In 2024, all tracks lead to Paris.
A similar phenomenon is already occurring in Britain following the national indoor 300m record of 36.77 set at the same Albuquerque meeting by the 2019 world 200m champion Dina Asher-Smith, who took 0.03 off her previous mark.
Since winning her first – and so far only – global title in Doha four years ago, Asher-Smith has had her track progress undermined by injuries.
Her spirit and talent have kept her in the mix. But at 28, perhaps she is looking to the 400 metres as a future area of contention? Maybe even Olympic contention?
Comments online in response to an Athletics Weekly post indicate the way some British fans are already thinking.
Steve Cross commented: “I always wondered what she could do over 400.”
Paul Morris implored: “Please don’t break Kathy Cook’s record.”
Meanwhile, the women’s 400 metres scene is prompting fevered speculation in another part of the athletics forest as US fans attempt to forecast the path that may be taken this year by the enigmatic Sydney McLaughlin-Levrone.

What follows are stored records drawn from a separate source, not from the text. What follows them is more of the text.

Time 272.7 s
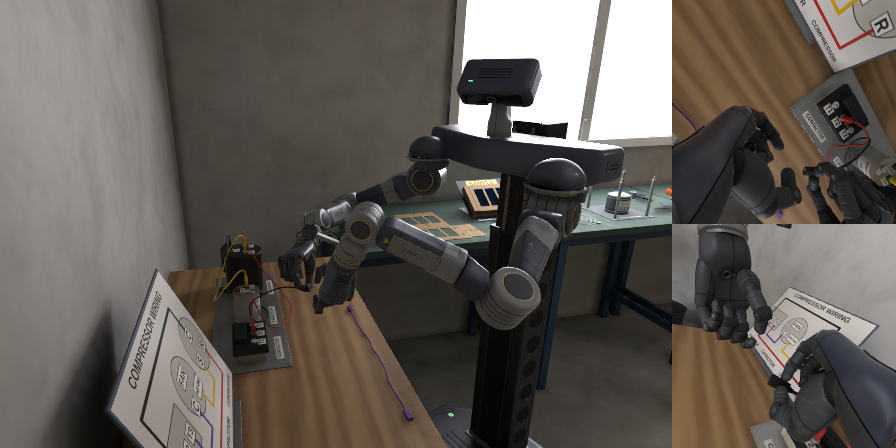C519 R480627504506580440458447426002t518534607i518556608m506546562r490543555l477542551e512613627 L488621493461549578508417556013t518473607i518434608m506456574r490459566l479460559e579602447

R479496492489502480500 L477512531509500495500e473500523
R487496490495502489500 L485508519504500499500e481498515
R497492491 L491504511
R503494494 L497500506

Last year, this athletics phenomenon switched her focus from the 400m hurdles to the 400m flat with dizzying results, setting a personal best of 48.74, making her the tenth fastest of all time, before scratching from the World Championships because of a knee injury.
The Tokyo 2020 champion’s 400m flourish took place on the same Eugene track where a year earlier, she had reduced her own world 400m hurdles record to a mind-blowing 50.68 to secure a first world title.
Will the 24-year-old from New Jersey defend her Olympic title this year, thus facing once again the challenge of the Dutch marvel Femke Bol, who won the world title in her absence in Budapest and also broke the longstanding world indoor 400m record last year?
Lip-smacking.
Or might she stick to the flat – thus putting herself on a collision course with the double Olympic champion Shaunae Miller-Uibo, who competed at the World Championships shortly after giving birth and who will have been building back to her top form since?
Adeleke and, perhaps, Asher-Smith could be added to that prospect along with the Dominican Republic’s world champion, Marileidy Paulino.
Mouth-watering.
Meanwhile, World Athletics has posted on its X feed a fantasy women’s 600-metre line-up comprising McLaughlin Levrone, Bol, Athing Mu, Keely Hodgkinson and Mary Moraa.
What a race that would be, involving the three latter athletes who have recently energised the 800 metres to new levels with their intense and dramatic rivalry.
Of course, there is still time for McLaughlin-Levrone to surprise us all again by announcing she will seek both titles in Paris – as well as the 100m hurdles. (Personal best 12.65 in 2021…).
Already, it’s heady….
Author
Mike Rowbottom covered the last three Olympic Games as chief feature writer for insidethegames, and the previous five for The Independent in London. He has worked for the Daily Mail, The Times, The Observer and The Guardian.